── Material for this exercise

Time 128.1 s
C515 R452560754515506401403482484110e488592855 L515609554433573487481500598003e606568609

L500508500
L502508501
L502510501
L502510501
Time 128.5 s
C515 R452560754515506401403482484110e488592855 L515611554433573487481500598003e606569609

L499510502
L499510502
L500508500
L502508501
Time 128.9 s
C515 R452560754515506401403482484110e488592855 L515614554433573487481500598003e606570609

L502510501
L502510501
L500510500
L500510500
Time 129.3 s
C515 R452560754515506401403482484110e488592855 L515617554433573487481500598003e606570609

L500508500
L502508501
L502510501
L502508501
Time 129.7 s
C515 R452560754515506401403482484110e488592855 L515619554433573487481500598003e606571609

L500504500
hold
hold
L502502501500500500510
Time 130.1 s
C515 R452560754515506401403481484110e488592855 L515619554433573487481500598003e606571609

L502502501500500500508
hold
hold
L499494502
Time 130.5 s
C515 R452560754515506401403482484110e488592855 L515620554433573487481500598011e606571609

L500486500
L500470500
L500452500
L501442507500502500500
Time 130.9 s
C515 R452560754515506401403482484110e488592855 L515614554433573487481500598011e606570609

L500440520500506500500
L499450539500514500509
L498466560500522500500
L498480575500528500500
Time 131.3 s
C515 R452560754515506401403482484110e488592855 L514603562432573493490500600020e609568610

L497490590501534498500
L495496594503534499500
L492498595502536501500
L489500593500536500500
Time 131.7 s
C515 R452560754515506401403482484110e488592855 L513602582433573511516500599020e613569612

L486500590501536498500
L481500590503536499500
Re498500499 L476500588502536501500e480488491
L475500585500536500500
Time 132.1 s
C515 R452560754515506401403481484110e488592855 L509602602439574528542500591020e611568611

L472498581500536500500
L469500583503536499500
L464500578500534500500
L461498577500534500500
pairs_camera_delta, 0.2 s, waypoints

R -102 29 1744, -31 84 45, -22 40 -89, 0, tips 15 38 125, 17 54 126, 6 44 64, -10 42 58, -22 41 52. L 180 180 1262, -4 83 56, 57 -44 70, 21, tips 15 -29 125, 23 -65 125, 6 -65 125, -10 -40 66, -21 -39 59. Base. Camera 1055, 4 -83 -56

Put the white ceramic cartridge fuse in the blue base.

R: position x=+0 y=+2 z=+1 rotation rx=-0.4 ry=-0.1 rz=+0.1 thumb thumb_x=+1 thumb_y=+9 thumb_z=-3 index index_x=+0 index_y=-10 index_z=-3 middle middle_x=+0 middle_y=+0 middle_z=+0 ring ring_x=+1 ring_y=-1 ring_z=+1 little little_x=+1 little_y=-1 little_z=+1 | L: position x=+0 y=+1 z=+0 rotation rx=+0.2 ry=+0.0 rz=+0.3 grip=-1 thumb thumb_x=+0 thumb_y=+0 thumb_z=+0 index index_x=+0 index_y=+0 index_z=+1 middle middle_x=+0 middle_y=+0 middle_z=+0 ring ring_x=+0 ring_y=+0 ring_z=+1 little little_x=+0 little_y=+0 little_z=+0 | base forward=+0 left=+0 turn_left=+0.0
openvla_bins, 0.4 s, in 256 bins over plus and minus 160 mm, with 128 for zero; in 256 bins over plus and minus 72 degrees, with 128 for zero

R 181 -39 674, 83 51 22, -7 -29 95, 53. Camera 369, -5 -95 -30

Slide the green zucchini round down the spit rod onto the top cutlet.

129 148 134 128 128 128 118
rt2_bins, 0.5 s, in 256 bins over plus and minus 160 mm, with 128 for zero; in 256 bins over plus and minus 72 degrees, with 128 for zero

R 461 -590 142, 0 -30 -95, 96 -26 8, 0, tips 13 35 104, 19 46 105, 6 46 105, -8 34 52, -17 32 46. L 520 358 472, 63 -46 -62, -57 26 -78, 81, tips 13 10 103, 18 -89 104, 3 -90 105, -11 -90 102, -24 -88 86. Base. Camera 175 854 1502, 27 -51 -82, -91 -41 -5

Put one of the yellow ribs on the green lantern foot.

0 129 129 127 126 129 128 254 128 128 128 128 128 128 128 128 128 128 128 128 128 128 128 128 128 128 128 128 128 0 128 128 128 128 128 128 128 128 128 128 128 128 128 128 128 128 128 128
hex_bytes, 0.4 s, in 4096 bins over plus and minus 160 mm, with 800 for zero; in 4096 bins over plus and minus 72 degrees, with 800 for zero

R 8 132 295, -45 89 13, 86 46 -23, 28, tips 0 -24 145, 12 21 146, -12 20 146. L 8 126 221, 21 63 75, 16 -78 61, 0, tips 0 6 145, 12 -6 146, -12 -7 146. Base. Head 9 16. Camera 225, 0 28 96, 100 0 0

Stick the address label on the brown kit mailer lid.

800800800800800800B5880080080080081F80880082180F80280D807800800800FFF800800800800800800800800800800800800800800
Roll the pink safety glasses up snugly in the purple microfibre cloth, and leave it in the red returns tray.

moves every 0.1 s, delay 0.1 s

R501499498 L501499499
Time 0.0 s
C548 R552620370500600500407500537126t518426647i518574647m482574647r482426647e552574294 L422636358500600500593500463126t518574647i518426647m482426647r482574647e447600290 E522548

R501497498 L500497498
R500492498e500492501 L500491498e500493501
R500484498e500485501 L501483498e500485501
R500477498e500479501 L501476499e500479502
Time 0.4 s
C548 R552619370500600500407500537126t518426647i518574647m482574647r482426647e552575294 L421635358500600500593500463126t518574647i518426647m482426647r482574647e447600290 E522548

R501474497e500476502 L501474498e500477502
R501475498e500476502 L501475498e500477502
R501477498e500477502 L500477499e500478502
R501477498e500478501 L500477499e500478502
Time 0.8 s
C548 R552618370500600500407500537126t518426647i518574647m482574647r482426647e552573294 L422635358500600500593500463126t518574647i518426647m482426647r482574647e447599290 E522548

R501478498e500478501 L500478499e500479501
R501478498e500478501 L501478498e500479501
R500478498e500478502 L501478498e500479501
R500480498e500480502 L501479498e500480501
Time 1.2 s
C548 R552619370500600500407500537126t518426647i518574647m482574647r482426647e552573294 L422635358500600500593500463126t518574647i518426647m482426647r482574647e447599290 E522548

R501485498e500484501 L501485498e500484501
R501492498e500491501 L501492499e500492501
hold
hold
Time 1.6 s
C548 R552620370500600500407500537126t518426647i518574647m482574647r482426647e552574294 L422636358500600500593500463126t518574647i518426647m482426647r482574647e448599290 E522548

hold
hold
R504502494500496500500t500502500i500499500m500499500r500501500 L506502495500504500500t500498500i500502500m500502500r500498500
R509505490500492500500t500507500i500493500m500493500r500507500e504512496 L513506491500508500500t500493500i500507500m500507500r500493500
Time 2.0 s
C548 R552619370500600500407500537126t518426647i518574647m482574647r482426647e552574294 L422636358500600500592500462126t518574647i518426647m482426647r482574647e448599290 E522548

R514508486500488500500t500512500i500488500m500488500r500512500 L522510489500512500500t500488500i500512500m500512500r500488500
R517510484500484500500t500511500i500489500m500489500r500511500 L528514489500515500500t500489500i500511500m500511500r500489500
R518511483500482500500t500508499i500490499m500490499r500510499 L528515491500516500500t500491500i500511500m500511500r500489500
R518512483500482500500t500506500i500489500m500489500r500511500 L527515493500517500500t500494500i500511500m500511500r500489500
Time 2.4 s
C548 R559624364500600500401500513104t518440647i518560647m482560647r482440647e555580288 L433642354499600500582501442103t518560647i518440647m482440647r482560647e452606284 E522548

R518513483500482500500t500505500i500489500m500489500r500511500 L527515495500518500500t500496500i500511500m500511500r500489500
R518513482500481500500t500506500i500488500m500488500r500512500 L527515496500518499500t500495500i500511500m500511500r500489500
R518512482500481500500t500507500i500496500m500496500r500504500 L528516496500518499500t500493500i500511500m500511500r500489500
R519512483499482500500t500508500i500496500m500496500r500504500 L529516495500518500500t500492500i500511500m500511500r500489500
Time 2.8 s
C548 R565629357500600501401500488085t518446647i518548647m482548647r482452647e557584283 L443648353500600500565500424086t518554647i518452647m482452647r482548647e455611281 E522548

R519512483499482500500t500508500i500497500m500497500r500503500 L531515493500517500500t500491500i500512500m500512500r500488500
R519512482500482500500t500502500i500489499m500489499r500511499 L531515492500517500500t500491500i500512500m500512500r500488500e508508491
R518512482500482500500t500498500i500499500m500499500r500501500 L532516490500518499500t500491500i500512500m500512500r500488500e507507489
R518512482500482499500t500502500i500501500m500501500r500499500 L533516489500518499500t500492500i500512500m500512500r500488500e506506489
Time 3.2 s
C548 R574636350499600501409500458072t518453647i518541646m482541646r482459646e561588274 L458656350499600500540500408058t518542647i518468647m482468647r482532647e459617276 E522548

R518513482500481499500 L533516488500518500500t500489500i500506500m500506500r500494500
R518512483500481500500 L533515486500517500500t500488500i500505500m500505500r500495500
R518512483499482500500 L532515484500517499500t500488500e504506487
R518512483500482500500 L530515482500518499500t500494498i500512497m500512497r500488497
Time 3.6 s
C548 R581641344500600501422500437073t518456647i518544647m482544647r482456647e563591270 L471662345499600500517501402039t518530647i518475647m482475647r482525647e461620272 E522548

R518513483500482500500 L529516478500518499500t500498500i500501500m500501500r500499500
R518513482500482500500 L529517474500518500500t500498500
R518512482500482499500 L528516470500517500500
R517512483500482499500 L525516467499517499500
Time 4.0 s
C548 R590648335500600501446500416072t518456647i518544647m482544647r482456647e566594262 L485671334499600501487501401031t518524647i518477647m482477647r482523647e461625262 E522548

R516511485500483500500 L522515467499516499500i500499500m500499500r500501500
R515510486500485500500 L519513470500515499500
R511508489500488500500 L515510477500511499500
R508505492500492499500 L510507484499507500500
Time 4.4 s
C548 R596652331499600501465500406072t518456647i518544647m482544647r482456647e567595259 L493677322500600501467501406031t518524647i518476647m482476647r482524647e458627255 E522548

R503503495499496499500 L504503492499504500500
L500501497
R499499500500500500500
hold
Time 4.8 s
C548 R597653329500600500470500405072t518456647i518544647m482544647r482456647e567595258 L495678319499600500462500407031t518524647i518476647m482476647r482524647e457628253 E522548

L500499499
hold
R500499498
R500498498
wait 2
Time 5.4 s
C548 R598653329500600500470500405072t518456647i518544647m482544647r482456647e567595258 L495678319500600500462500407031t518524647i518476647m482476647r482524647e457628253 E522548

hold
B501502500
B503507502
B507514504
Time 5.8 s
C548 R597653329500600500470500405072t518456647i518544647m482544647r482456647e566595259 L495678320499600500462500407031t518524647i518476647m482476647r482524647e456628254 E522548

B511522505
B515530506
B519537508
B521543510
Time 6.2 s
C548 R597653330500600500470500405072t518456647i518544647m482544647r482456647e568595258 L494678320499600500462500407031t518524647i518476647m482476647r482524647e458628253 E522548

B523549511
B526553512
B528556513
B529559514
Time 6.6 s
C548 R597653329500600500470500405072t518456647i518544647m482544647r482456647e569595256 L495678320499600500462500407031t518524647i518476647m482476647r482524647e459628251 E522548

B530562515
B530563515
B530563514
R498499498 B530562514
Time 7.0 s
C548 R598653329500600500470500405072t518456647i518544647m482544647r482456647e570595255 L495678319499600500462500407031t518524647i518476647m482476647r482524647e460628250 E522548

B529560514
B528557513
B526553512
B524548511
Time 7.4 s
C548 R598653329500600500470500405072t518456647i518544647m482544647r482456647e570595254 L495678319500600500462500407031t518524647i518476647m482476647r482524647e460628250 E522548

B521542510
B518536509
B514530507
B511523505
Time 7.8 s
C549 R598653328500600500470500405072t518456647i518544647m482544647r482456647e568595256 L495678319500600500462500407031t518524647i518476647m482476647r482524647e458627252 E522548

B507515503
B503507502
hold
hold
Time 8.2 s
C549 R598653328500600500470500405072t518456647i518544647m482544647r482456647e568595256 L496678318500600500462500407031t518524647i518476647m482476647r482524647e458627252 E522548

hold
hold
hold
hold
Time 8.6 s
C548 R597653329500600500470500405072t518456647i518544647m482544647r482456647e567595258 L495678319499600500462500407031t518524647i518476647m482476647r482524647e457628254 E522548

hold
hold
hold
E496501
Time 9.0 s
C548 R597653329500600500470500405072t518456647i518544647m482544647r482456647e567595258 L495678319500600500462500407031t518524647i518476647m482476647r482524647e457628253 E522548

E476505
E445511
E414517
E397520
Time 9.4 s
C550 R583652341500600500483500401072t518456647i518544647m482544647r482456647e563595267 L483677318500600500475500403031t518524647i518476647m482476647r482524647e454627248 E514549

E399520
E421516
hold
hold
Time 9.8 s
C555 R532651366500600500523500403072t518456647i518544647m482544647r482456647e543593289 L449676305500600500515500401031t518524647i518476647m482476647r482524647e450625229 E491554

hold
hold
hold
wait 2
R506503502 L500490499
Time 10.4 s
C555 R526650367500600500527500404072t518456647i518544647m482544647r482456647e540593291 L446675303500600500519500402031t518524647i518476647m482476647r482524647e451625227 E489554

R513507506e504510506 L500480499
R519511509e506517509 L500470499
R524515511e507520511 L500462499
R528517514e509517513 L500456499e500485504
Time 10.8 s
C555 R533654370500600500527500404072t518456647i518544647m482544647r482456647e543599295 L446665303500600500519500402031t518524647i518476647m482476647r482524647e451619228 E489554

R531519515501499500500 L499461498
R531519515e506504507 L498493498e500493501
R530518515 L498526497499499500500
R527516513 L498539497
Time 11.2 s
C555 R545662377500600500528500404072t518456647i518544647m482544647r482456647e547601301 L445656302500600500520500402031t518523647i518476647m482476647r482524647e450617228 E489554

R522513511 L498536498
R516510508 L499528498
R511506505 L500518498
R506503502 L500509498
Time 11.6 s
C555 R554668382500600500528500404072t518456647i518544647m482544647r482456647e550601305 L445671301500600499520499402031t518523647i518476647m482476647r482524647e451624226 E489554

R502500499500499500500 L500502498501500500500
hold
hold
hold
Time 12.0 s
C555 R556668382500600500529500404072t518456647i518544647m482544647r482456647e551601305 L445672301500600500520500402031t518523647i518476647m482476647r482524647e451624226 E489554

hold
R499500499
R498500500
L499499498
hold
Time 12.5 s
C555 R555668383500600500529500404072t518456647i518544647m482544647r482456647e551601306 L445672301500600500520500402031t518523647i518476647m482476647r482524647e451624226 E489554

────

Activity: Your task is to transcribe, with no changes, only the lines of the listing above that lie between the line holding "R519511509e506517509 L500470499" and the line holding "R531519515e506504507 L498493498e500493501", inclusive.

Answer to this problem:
R519511509e506517509 L500470499
R524515511e507520511 L500462499
R528517514e509517513 L500456499e500485504
Time 10.8 s
C555 R533654370500600500527500404072t518456647i518544647m482544647r482456647e543599295 L446665303500600500519500402031t518524647i518476647m482476647r482524647e451619228 E489554

R531519515501499500500 L499461498
R531519515e506504507 L498493498e500493501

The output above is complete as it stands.